Instructions with local variable arguments

These are the instructions which have as a single argument the name of a local valiable. Dependent on the instruction there may be restrictions on the types of the variables allowed as argument. The following list contains all instructions from this category with every entry linked to the corresponding section in the JVM specification:

aload, astore, dload, dstore, fload, fstore, iload, istore, lload, lstore,ret

Example:

aload this;

Branch instructions

These are the instructions ordering the virtual machine to transfer, conditionaly or unconditionally,the execution flow to an instruction different than the next instruction. Branch instructions have as a single argument the label of the instruction to which the execution flow will be transferred. The following list contains all instructions from this category with every entry linkedto the corresponding section in the JVM specification:

goto, goto_w, if_acmpeq, if_acmpne, if_icmpeq, if_icmpge, if_icmpgt, if_icmple, if_icmplt, if_icmpne, ifeq, ifge, ifgt, ifle, iflt, ifne, ifnonnull, ifnull, jsr, jsr_w

Example:

goto end;

Integer literal instructions

These are the instructions which take an integer literal as argument. There are two instructions of this type: bipush, taking argument values from -128 to 127, and sipush, taking argument values from -32768 to 32767.

Examples:

bipush 120;
sipush 1000;

iinc instruction

The iinc instruction takes two arguments: the name of a local variable and an integer literal in the value range from -128 to 127.

Example:

iinc counter,2;

newarray instruction

The newarray instruction, which creates a primitive array on the stack, has a special syntax consisting of two keywords: the newarray keyword followed by the keyword designating a primitive type which can be one of the following: boolean, byte, char, double, float, int, long, short**.
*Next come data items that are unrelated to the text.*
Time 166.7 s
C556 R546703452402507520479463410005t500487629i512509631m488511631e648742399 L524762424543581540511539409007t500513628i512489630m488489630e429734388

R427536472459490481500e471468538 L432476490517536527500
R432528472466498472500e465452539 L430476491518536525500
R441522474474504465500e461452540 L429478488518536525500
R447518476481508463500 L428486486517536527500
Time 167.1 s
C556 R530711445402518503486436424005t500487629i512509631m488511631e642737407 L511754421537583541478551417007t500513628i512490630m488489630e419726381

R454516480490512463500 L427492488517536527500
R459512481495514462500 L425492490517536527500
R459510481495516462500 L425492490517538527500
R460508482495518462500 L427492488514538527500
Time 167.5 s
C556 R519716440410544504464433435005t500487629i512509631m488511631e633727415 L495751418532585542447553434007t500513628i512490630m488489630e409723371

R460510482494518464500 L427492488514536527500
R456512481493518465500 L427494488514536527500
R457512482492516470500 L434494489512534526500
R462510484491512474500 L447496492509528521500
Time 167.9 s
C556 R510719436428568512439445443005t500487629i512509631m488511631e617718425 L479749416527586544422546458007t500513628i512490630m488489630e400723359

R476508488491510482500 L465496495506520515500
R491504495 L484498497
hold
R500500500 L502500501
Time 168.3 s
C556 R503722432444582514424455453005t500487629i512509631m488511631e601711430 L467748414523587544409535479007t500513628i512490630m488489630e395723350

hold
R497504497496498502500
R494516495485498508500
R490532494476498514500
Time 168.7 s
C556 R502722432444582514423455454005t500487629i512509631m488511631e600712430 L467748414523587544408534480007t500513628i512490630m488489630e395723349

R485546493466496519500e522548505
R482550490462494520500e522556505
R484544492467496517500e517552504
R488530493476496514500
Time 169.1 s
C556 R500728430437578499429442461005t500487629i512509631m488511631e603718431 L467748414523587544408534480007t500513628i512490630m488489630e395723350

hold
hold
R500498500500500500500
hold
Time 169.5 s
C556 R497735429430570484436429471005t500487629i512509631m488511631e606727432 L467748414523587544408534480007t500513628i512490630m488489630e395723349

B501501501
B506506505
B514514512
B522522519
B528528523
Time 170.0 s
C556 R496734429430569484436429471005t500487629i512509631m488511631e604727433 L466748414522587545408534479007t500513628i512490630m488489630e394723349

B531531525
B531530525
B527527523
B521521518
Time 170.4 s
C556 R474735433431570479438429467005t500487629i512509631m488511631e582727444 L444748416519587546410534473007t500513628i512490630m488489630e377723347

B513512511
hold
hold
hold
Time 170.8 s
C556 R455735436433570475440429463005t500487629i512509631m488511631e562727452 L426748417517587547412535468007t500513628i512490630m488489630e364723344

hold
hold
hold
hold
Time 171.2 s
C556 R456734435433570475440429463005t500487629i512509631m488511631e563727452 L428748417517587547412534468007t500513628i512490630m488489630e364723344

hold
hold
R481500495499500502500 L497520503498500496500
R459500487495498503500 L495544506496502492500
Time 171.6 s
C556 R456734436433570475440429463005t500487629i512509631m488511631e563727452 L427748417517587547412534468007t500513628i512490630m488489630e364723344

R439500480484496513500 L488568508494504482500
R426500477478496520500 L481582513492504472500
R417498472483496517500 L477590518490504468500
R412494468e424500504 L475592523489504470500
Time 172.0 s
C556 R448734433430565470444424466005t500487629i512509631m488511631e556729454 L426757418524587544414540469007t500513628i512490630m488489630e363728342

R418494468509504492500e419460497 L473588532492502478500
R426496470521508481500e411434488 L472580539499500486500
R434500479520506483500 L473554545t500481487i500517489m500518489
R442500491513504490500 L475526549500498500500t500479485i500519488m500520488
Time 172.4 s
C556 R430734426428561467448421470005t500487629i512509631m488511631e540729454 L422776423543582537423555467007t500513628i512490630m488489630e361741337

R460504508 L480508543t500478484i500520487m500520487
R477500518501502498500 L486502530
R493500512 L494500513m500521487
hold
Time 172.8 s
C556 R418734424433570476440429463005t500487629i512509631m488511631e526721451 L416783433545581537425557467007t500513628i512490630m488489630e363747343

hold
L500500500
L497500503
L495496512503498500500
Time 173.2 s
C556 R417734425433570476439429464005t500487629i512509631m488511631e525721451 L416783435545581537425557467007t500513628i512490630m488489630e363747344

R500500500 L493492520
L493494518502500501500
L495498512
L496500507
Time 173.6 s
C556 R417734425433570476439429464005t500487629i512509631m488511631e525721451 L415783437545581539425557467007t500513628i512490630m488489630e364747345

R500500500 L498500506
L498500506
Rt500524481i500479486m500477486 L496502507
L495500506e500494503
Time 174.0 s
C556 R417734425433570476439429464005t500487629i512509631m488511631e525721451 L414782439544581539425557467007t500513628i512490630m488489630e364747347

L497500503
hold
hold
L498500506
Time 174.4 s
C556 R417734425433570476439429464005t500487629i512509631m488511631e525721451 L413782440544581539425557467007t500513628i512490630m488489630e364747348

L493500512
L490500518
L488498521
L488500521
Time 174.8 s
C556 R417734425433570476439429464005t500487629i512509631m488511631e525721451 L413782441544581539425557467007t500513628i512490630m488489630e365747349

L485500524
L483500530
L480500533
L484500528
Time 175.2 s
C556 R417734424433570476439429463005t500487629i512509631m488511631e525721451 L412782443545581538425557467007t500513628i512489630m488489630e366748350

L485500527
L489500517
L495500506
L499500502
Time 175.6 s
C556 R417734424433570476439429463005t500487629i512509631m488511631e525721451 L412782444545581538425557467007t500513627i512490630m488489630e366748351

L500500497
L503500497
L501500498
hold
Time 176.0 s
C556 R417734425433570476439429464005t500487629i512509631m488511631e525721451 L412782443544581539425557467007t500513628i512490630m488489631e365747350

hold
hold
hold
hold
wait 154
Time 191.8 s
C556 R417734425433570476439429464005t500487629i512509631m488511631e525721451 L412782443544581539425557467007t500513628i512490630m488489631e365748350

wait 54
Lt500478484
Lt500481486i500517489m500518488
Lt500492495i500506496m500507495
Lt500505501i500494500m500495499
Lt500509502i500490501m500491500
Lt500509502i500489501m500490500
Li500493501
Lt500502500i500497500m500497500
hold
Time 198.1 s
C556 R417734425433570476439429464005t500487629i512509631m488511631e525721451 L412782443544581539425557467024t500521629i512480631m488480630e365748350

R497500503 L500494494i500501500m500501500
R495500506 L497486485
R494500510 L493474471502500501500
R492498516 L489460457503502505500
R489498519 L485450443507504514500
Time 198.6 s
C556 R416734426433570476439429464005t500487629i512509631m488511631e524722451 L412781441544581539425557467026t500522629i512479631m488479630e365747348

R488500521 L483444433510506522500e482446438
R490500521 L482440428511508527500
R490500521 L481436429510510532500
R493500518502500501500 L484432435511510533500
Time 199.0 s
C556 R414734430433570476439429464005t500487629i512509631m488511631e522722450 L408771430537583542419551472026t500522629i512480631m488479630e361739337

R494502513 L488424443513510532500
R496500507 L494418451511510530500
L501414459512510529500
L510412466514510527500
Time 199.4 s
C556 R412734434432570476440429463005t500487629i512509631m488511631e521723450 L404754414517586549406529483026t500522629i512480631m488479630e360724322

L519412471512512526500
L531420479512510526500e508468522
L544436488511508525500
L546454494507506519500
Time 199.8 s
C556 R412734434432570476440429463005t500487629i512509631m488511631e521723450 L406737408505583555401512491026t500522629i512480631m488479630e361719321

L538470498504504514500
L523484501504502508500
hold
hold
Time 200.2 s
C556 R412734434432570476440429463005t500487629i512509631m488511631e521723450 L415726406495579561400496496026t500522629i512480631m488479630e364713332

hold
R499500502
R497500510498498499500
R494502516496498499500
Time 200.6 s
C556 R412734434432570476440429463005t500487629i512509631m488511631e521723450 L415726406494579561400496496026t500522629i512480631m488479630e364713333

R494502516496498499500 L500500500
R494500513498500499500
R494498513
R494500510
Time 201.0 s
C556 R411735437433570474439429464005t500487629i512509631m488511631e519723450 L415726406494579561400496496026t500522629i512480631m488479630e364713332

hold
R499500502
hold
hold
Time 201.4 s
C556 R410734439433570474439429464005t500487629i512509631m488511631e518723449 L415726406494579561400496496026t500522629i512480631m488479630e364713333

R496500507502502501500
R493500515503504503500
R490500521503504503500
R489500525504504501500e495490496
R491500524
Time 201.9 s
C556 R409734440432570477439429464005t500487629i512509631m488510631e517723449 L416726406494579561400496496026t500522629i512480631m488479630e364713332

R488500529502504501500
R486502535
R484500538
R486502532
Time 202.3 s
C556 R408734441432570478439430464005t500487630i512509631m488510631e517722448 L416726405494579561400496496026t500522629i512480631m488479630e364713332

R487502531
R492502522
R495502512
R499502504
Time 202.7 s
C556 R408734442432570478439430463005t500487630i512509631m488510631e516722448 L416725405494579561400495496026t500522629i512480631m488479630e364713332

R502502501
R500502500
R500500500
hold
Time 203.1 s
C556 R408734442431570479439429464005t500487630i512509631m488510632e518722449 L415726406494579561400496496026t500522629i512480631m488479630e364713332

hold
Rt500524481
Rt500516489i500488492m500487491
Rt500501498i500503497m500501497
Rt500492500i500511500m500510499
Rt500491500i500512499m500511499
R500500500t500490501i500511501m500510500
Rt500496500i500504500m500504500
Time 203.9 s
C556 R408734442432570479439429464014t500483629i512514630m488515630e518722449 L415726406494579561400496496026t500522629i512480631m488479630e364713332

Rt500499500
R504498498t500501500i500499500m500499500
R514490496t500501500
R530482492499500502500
multianewarray instruction

The multianewarray instruction, which creates a multidimensional array, takes two arguments: the name of a class reference constant and a integer literal in the range from 1 to 255.

Example:

multianewarray Object,3;

Switch instructions

Switch instructions, which include tableswitch and lookupswitch, are special branch instructions which calculate their target dependent on the integer value on the stack. A switch instruction has multiple arguments with a special syntax: an integer literal or the keyword default followed by -> and then by the label of the target instruction.

Example:

tableswitch 0->target0,1->target1,default->defaulttarget;

Bytecode ranges

Some statements require as arguments so called bytecode ranges. A bytecode range is just a sequence of instructions specified by two instruction labels separated by ->. The first of the two labels is the label of the first instruction in the range. The second labeld is either the label of the last instruction in the sequence or the label of the first instruction after the sequence. In the first case the specified bytecode range is an including bytecode range otherwise it is an excluding byte code range. When specifying an excluding byte code range the second label may be omitted indicating that the bytecode range includes all instructions beginning with the first instruction and ending with the last instruction in the method.

Example:

begin->end

Exception Handler statement

An exception handler statement specifies an exception handler within a method. This statement is neither a simple statement nor a block statement but has it's own special syntax which is defined in the following EBNF expression:

exception handler statement = [label, ':'], 'try', including bytecode range, catch, class reference constant|'all', 'go', 'to', label, ';' ;

The statement starts with the try keyword, possibly preceded by a label. It follows an including bytecode range, to which the handler applies. As next appears the keyword catch followed either by the name of a class reference constant, which specifies the exception class handled by the handler, or by the keyword all, which indicates that the handler handles all exceptions. At last we see keywords go and to followed by the label of the instruction, to which the handler transfers the execution flow if an exception occures.

Example:

firstHandler: try begin -> end catch RuntimeException go to handlerBegin;

Line numbers statement

A line numbers statement specifies a mapping between the line numbers of the original source file and the instructions of the surrounding method. It is a block statement which contains a sequence of line number statements as defined in the following EBNF expression:

line numbers statement = 'line', 'numbers', '{', {line number}, '}' ;

Example:

line numbers {
    line label, 5;
}

Line number statement

A line number statement specifies the correspondence between an instruction and a line in the original source file. This is a simple statement with two arguments, the first argument is the label of the instruction, the second is an integer literal specifing the number of the source file line. The exact syntax is as follows:

line number statement = 'line', label, line number, ';' ;

Example:

line label, 5;

Debug variables statement

A debug variables statement specifies a mapping between the local variables in a method and variables in the original source file. It is a block statement which contains a sequence of debug variable statements as defined in the following EBNF expression:

debug variables statement = 'debug', 'variables',{'types'} '{', {debug variable}, '}' ;

Example:

debug variables {
    var this, ir0, this_name, this_desc;
}

Note: the optional keyword types indicates that the mapping includes signatures of the source variables. The absence of the keyword indicates that the descriptors are included.

Debug variable statement

A debug variable statement specifies a mapping between a local variable in a method and a variable in the original source file. It is a simple statement with four arguments: the name of the local variable, an excluding bytecode range to which the mapping applies, a name of an utf8 constant specifying the name of the variable in the original source file, and at last a name of an utf8 constant specifying, dependent on the type of the surrounding block statement either the descriptor of the variable in the original source file or its signature.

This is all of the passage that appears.